Копошится небольшое, вроде котенка. У Феди отличные глаза, к полусвету он привык, но сразу все-таки не разберешь. Подумалось на котенка. Да откуда? Заинтересовался.
И вдруг увидел ясно.
Маленький, пушистый черный чертик сидел на краю стула, свесив ножки и перекрученный хвостик вниз. Ножки самые обыкновенные, с копытцами. И вообще чертик был очень обыкновенен, с рожками, с маленьким свинячьим рыльцем.
Федя рассмеялся.
– Так вот ты какой! – сказал он. – Самый заурядный. Стоило тебя бояться и ненавидеть всю жизнь, как я ненавидел, зверюшка ты этакая! А что ты существуешь, этого нечего мне и доказывать, без того знал.
Чертик замотал головкой и пискливо засмеялся тоже.
– Да, может, я теперь вовсе и не твой.
– Как это не мой? – удивился Федя. – Ты один, уж, пожалуйста, не ври.
– Один, это верно. Да какой?
– Почем я знаю. Вот, вижу теперь, какой ты, и совершенно к тебе равнодушен.
– Да, да, – сказал чертик, как будто извиняясь. – Но ведь это я сначала. А потом я подрос. Я стал матерый.

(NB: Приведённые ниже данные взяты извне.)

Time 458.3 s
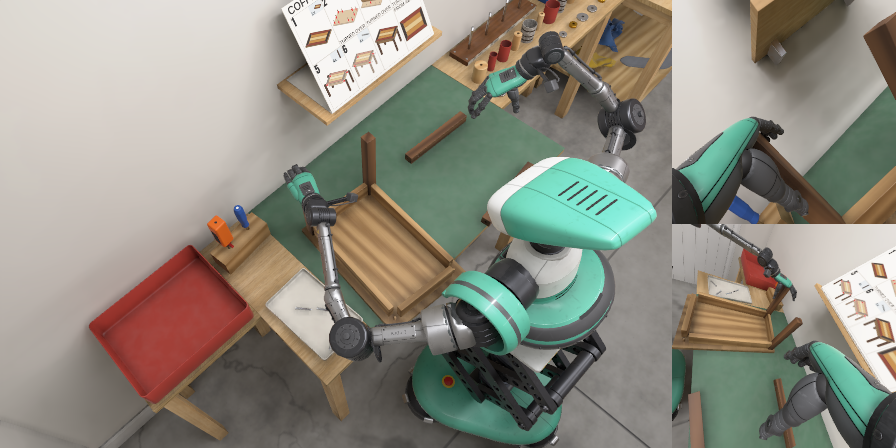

На глазах у Феди черт начал расти и сидит уж на стуле, точно, матерый, плотный, по-прежнему черный, с железными когтями. Только глаза у него остались те же, что были у маленького, и неподходящие глаза какие-то, совсем голубые.
Федя посмотрел-посмотрел и презрительно скривил губы. Вот так испугал! Ничтожная старая дрянь.
– Ну не надо, я так только, – сказал черт шипящим басом. – Ты посмотри хорошенько: я красивый, я очень красивый…
Федя немного удивился: он ничего не заметил, а между тем вместо грубого, матерого черта сидело перед ним сумрачное и прекрасное существо, одетое чуть-чуть театрально, в красном плаще; но и плащ был красив.
– Ах, вот что! – сказал Федя. – Знаем, знаем:
«А гордый демон так прекрасен,
Так лучезарен и могуч…»
– Я и умен очень, – заспешил вдруг демон. – Только для этого придется немножко красоты потерять…
И уже нет демона. Уже кривятся злой усмешкой знакомые губы, сдвигаются разлетающиеся брови.
– Мне надоели твои превращения, – устало сказал Федя. – И все я знаю давно…
Мефистофель взглянул на него со строгой презрительностью.